Los presidenciables han entendido que quien domine la estructura interna tendrá ventaja decisiva cuando llegue el momento de escoger al candidato. Por eso se libra ahora una lucha silenciosa por secretarías, direcciones, coordinaciones y posiciones clave que, aunque parezcan menores, son las que terminan definiendo el poder real.
El movimiento de fichas ya es visible.
El paso de Jean Luis Rodríguez apoyando a David Collado, cuando muchos lo consideraban cercano al sector de Hipólito Mejía, revela que las lealtades tradicionales se están moviendo y que los proyectos presidenciales están construyendo nuevas alianzas sin hacer ruido.
El caso de Alfredo Pacheco también resulta sintomático.
Es, sin duda, uno de los dirigentes de mayor peso político dentro del PRM, pero el mensaje que ha dejado entrever apunta a que podría desmontarse de cualquier proyecto presidencial, lo que abre espacios y reacomoda fuerzas en el tablero interno.
Mientras tanto, figuras como Gloria Reyes se mantienen bajo perfil, pero activas, aspirando a posiciones importantes dentro de la estructura, en un escenario donde los acuerdos internos pueden terminar siendo más determinantes que la popularidad mediática.
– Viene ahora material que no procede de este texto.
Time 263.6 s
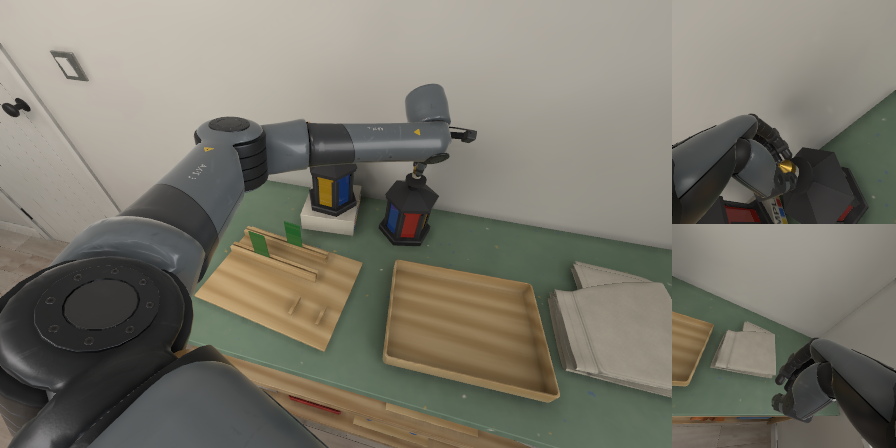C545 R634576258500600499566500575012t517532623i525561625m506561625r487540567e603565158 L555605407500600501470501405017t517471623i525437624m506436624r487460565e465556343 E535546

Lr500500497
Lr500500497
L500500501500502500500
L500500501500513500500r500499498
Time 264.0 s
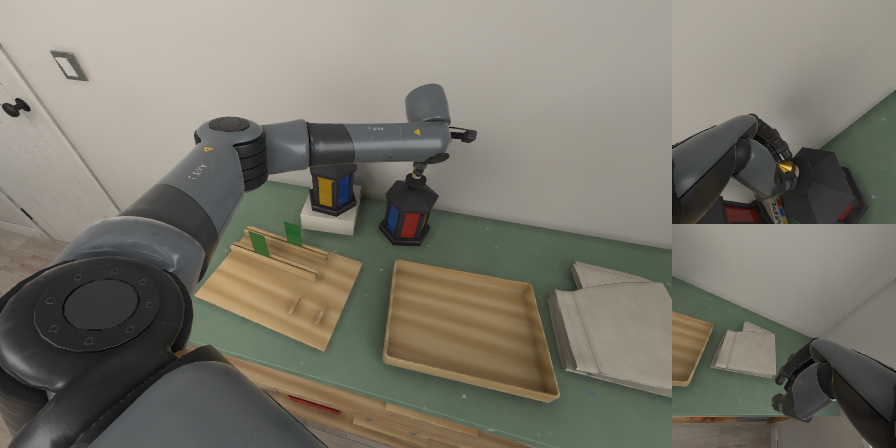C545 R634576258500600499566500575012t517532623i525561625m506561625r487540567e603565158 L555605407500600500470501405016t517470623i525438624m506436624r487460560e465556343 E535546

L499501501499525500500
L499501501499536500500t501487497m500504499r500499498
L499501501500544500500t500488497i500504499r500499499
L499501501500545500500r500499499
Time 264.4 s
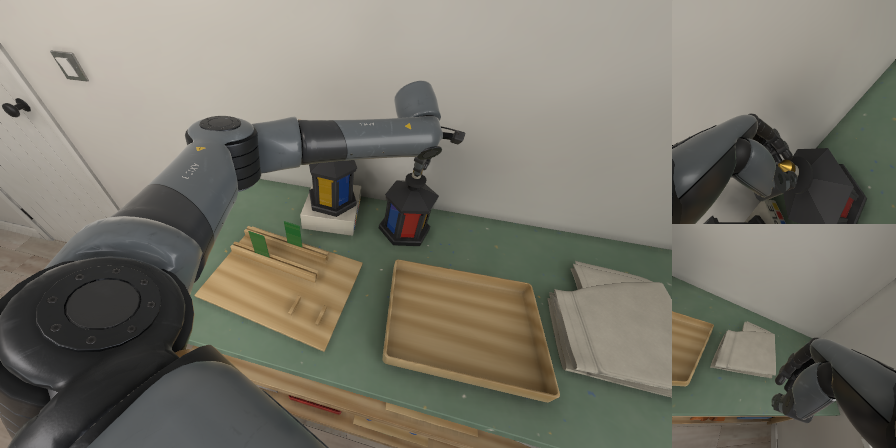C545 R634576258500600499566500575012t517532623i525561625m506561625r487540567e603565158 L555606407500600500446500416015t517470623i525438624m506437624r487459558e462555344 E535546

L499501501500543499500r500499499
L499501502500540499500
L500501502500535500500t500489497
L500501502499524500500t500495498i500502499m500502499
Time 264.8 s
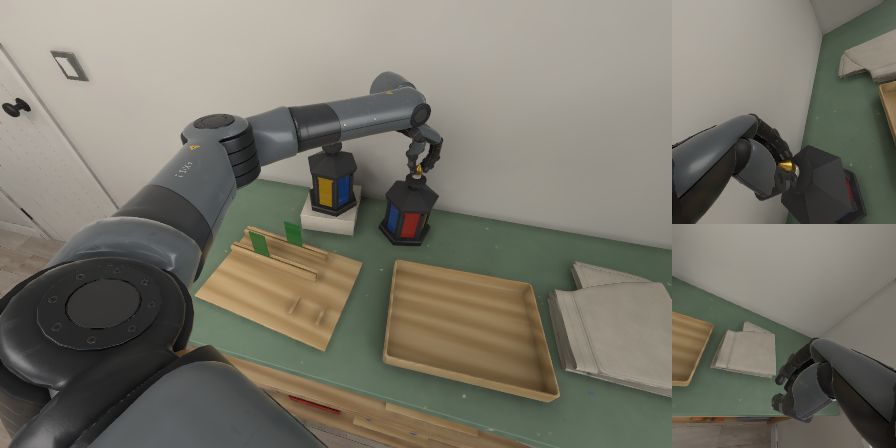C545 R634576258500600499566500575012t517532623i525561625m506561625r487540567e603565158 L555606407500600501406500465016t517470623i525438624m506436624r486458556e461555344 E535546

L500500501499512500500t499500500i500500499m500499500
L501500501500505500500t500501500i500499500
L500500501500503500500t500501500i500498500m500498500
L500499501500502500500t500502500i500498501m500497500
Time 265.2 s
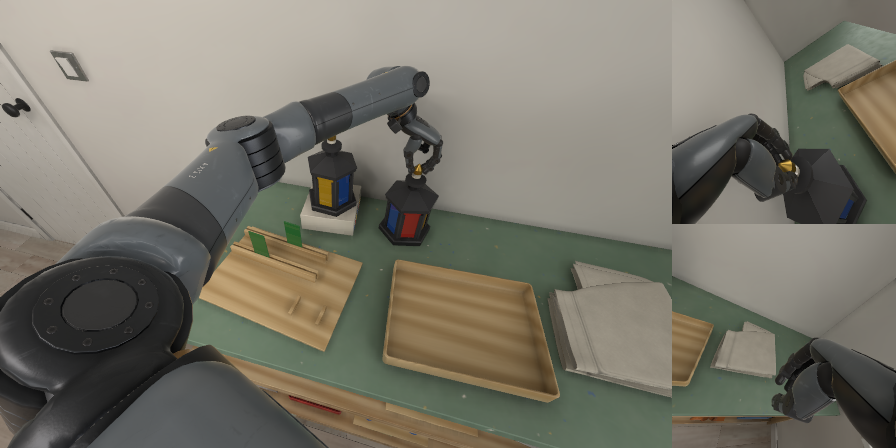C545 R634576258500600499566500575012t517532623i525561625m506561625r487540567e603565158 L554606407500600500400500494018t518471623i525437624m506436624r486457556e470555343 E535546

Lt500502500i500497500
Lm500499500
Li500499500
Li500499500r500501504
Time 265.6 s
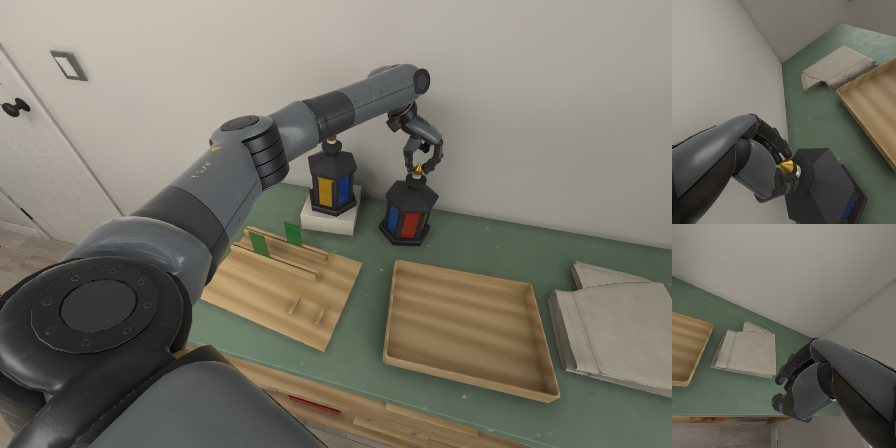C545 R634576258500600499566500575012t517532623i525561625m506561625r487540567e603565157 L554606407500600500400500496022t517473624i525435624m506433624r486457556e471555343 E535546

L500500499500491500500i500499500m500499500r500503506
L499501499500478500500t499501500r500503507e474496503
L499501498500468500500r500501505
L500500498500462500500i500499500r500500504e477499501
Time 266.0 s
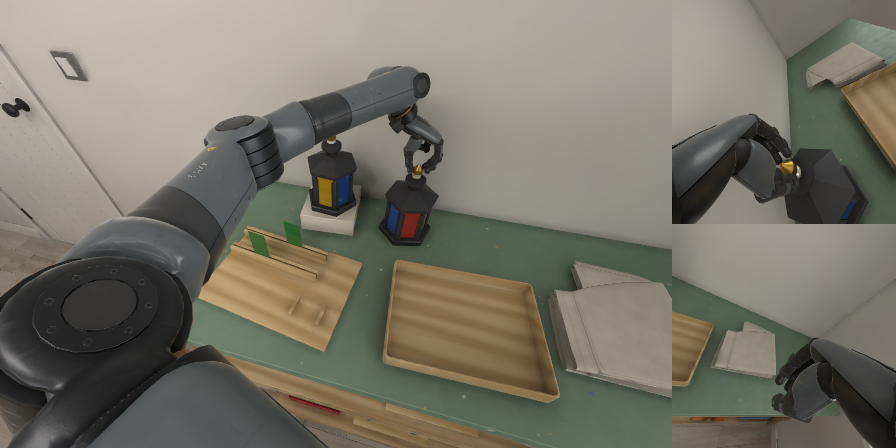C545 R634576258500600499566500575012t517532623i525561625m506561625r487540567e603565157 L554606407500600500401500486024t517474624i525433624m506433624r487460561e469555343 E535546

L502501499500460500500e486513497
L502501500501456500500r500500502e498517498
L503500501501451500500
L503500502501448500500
En ese mismo contexto, la coordinadora del proyecto de Eduardo “Yayo” Sanz Lovatón se mantiene como una pieza clave en las negociaciones para la secretaría general, lo que confirma que el director de Aduanas no solo trabaja su posicionamiento externo, sino que también ha construido una fortaleza interna que muchos subestiman.
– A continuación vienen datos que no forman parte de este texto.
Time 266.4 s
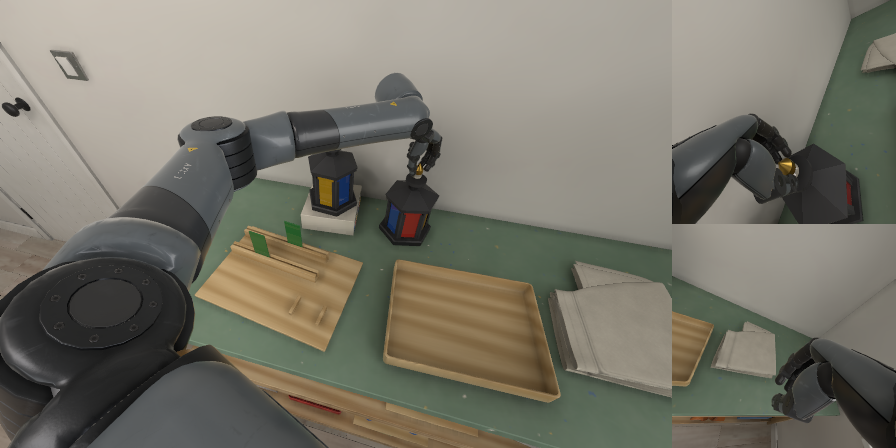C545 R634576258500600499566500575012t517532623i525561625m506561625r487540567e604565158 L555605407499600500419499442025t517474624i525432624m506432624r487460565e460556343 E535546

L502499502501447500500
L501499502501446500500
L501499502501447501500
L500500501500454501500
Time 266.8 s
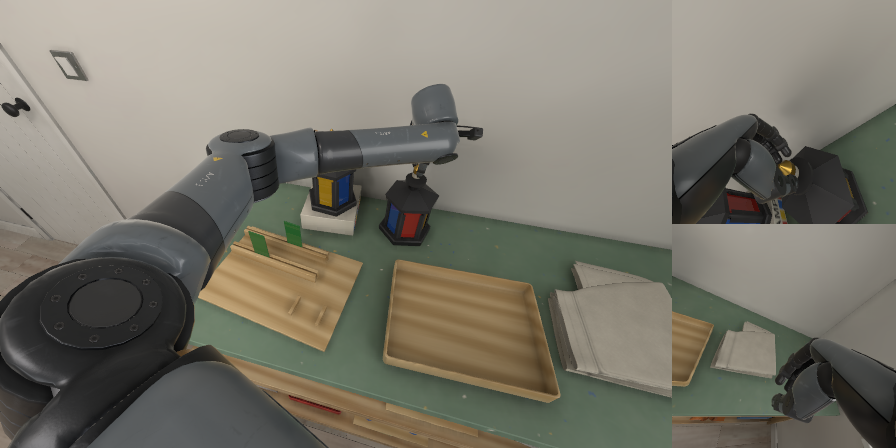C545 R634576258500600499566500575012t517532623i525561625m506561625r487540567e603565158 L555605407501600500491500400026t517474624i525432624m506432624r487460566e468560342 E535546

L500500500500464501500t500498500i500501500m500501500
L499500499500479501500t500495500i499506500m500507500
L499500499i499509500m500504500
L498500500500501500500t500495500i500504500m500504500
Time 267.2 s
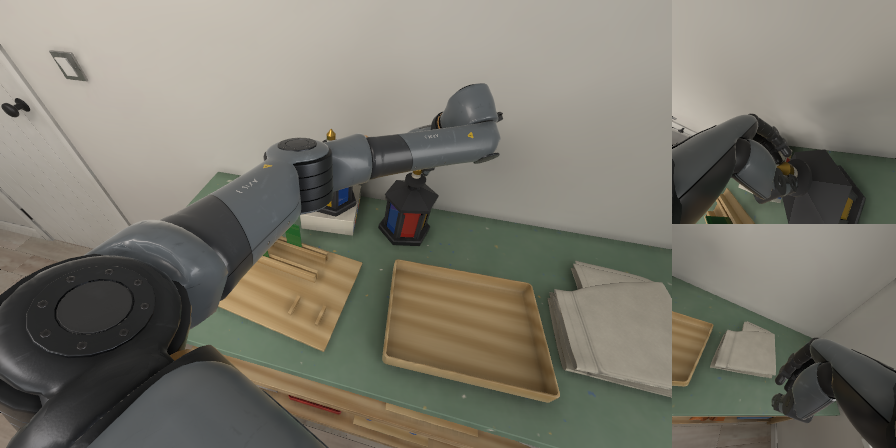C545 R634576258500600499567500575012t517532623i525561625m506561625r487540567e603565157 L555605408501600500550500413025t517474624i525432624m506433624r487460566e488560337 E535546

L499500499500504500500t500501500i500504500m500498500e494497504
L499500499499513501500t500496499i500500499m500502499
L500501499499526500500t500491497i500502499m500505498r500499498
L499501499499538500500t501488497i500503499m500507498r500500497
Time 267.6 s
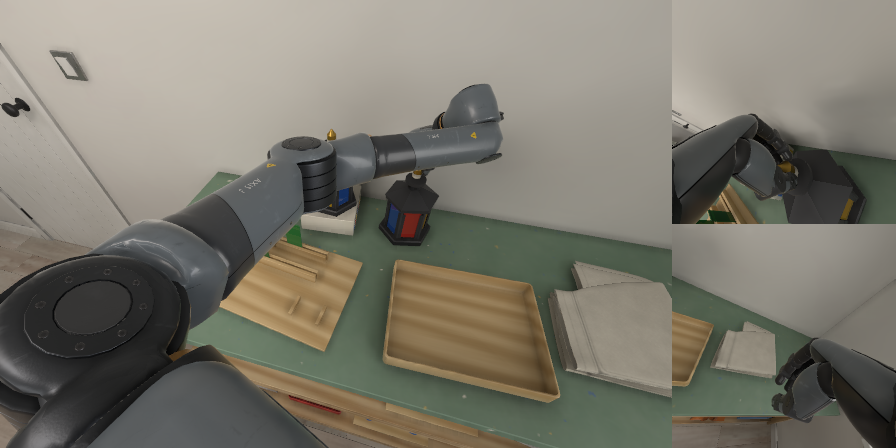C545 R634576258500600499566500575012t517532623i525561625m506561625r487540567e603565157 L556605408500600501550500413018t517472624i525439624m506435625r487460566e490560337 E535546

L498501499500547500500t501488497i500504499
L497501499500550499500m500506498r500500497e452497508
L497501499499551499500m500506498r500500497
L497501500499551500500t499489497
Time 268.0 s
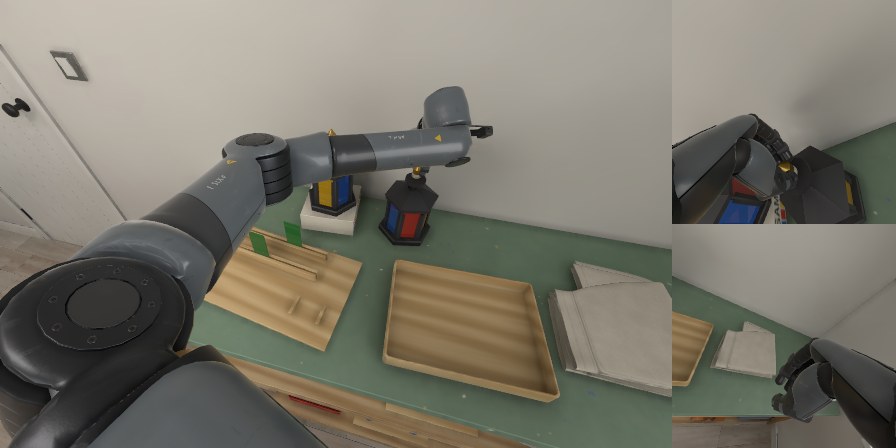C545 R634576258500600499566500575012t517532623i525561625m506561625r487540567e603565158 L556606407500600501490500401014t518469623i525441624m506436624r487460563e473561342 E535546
Y aquí está el punto central. El PRM está viviendo un proceso de reconfiguración de poder.
No es tiempo de discursos, es tiempo de estructuras.
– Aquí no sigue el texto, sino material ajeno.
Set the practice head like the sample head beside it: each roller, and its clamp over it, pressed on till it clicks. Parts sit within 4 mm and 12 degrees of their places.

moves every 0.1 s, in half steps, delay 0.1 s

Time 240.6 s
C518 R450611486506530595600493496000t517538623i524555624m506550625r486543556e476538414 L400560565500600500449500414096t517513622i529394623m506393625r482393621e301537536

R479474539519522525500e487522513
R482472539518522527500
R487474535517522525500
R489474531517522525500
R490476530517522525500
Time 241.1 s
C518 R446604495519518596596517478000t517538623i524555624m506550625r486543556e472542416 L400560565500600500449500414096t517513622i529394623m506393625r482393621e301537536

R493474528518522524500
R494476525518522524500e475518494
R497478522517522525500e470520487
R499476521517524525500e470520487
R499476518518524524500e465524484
No es momento de caravanas, es momento de cuadros.
No es etapa de campaña, es etapa de control interno.
Cuando concluya el proceso de renovación, el mapa político del oficialismo será muy distinto al que hoy se percibe en la superficie. Algunos que parecen fuertes podrían quedar debilitados, y otros que hoy se ven silenciosos podrían emerger con más poder del que muchos imaginan.
Hasta ahora, todo indica que Yayo Sanz, aun apareciendo en tercer lugar en el escenario público, ha logrado construir una base interna más sólida que varios de sus competidores, lo que podría convertirse en un factor determinante cuando llegue la verdadera competencia.
En política, el poder no siempre se ve…
pero siempre se siente. Y en el PRM, el poder se está moviendo. Sin ruido. Sin cámaras. Sin avisar.